Architecture Overview
┌─────────────────────────────────────────────────────────────┐
│ HTML Generation System │
├─────────────────────────────────────────────────────────────┤
│ Factory Pattern │
│ ├── HTMLGeneratorFactory │
│ └── Source-specific Generator Instances │
├─────────────────────────────────────────────────────────────┤
│ Base System │
│ ├── BaseHTMLGenerator (Abstract) │
│ ├── Base Templates ({{}} syntax) │
│ └── Configuration Schema │
├─────────────────────────────────────────────────────────────┤
│ Source-Specific Implementations │
│ ├── htmlgen/hn/ │
│ │ ├── config.yaml │
│ │ ├── generator.py │
│ │ └── templates/ (overrides) │
│ ├── htmlgen// │
│ └── htmlgen/lb/ │
└─────────────────────────────────────────────────────────────┘
Key Features
1. Configuration-Driven Behavior
# htmlgen/hn/config.yaml
comments:
enabled: true
pattern: '\*\*Anonymous\*\*\s*\(\[profile\]\([^)]*\)\)'
conditional_display: true
navigation:
breadcrumb_style: "technical"
date_format: "YYYY-MM-DD"
layout:
template_set: "base"
custom_css_classes:
- "hn-style"
- "tech-focused"
2. Template System with Override Capability
Base Templates htmlgen/base/templates/ using clean {{}} syntax
Source Overrides htmlgen/[source]/templates/ for custom layouts
Fallback Logic Jinja2 with string replacement fallback
3. Privacy-Compliant Comment Processing
def count_comments(self, comments_file: Path) -> int:
pattern = self.source_config['comments']['pattern']

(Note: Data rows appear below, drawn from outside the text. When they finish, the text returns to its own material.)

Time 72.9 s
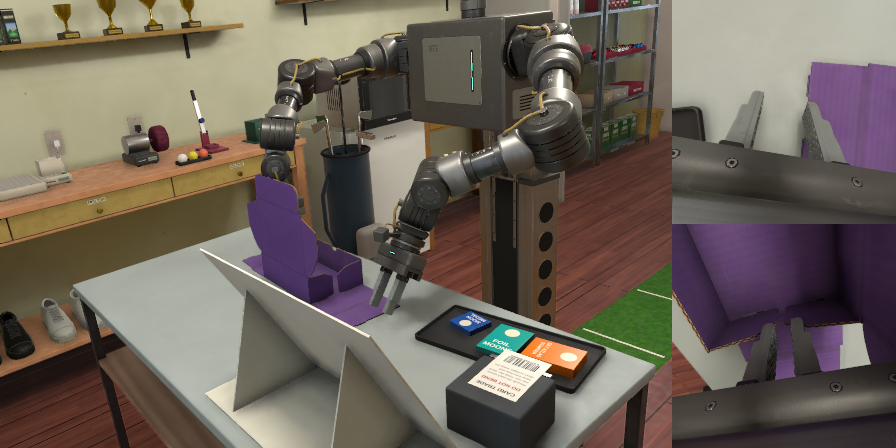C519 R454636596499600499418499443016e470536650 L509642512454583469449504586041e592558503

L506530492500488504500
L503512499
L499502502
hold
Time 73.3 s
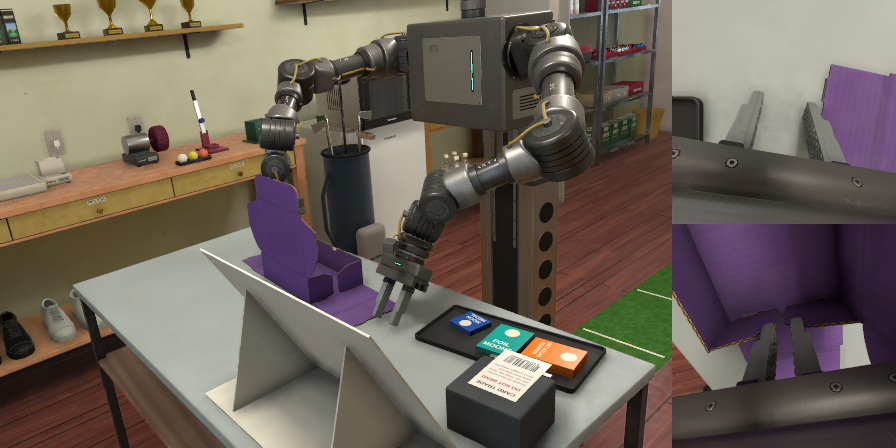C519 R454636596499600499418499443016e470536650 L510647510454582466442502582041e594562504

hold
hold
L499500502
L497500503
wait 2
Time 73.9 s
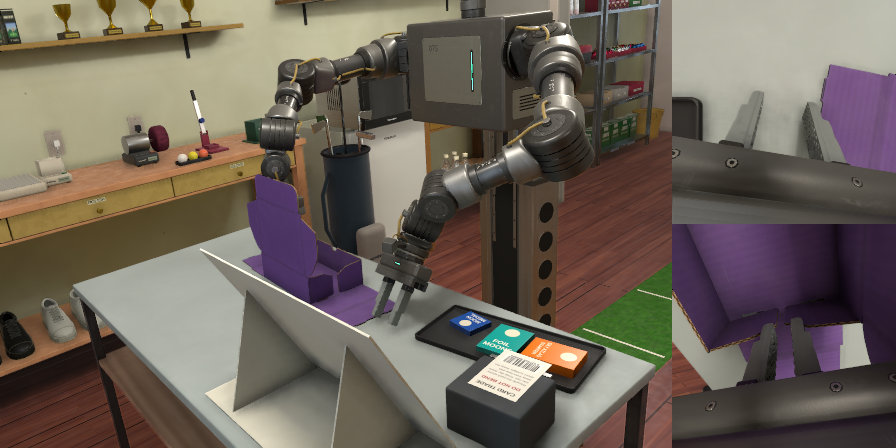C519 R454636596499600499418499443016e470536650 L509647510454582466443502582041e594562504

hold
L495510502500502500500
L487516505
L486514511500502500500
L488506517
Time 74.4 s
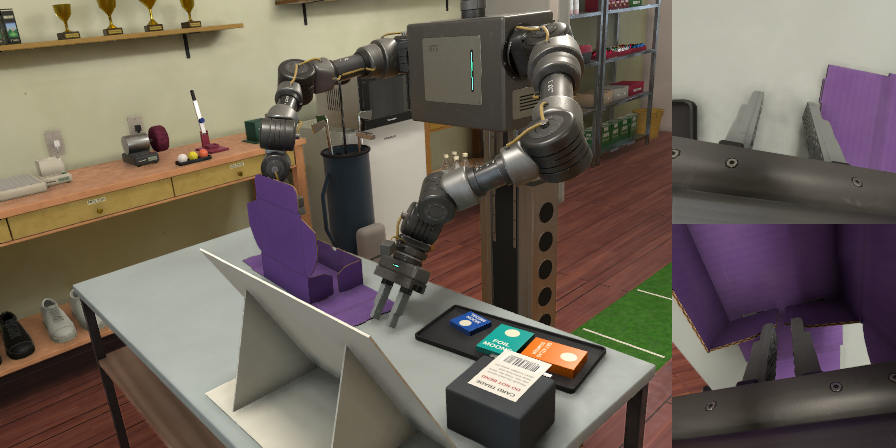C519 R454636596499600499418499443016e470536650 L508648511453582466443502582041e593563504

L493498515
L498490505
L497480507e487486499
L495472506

matches = re.findall(pattern, content)
return len(matches)
4. Validation and Testing
JSON Schema validation for all configurations
Comprehensive test suite with 100% pass rate
Source-specific pattern validation
Benefits
Maintainability No more monolithic conditional logic
Extensibility Easy to add new sources with YAML config
Consistency Standardized configuration schema
Privacy Built-in anonymization pattern support
Performance Template caching and optimization
Testing Isolated testing per source
Usage Example
# Automatic factory instantiation
generator = HTMLGeneratorFactory.create_generator("hn")
# Source-specific behavior from config
comment_count = generator.count_comments(comments_file)

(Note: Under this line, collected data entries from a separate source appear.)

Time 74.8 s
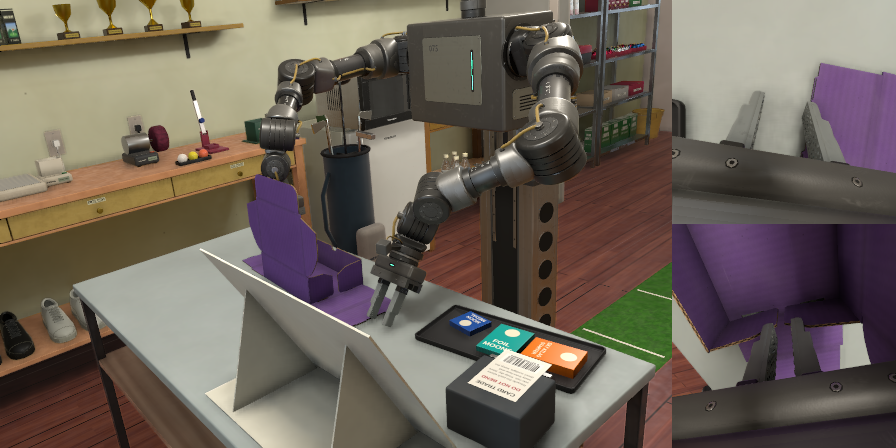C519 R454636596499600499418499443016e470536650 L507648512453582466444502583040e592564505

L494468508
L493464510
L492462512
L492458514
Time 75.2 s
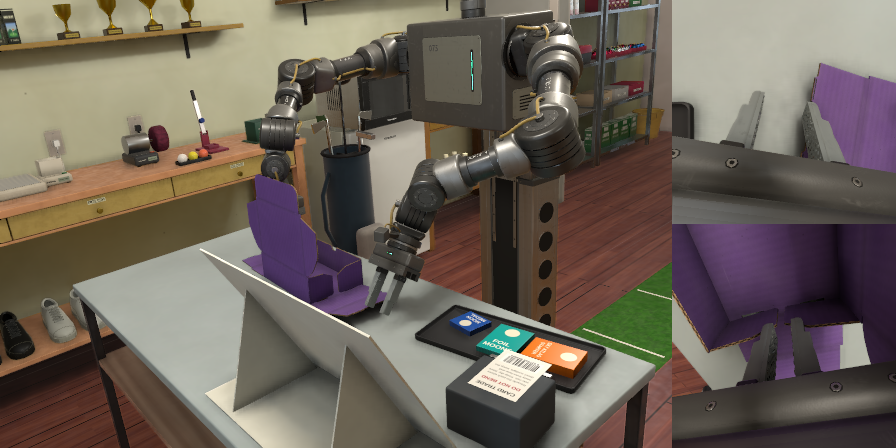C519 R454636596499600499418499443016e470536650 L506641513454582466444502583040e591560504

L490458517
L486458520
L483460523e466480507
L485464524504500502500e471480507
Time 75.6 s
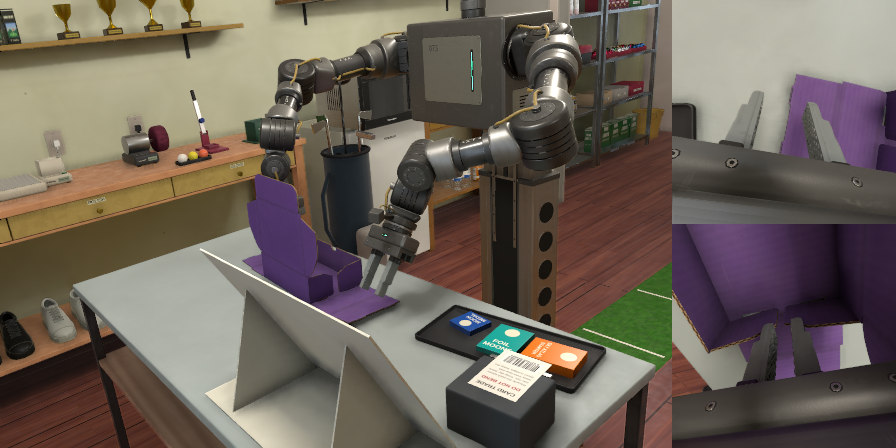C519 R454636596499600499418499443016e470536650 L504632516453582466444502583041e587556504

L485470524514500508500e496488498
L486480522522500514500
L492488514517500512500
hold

should_show = generator.should_show_comment_link(comment_count)
# Template rendering with source customization
html_content = generator.render_template("article.html", context)
Privacy & Anonymization Architecture
Comment Processing Pipeline
Collection Comments fetched from source APIs
Anonymization Usernames replaced with "Anonymous"
Link Preservation Profile URLs preserved for reference
Pattern Recognition Source-specific regex patterns match anonymized format
HTML Generation Templates render privacy-compliant output
Legal Compliance Features
No personal username storage
Anonymous-only display in all outputs
Functional profile links preserved
Transparent privacy policy
Source attribution maintained
Design Principles
Separation of Concerns Config vs logic clearly separated
Single Responsibility Each component has focused purpose
Open/Closed Open for extension, closed for modification
DRY No code duplication across sources
Performance Session pooling and connection optimization
Testability Comprehensive testing at all levels
Maintainability Clear patterns and documentation
Privacy by Design Built-in anonymization and compliance
Template Modularity Reusable components with override capability
This architecture provides the foundation for scalable, maintainable news source management with optimal performance characteristics.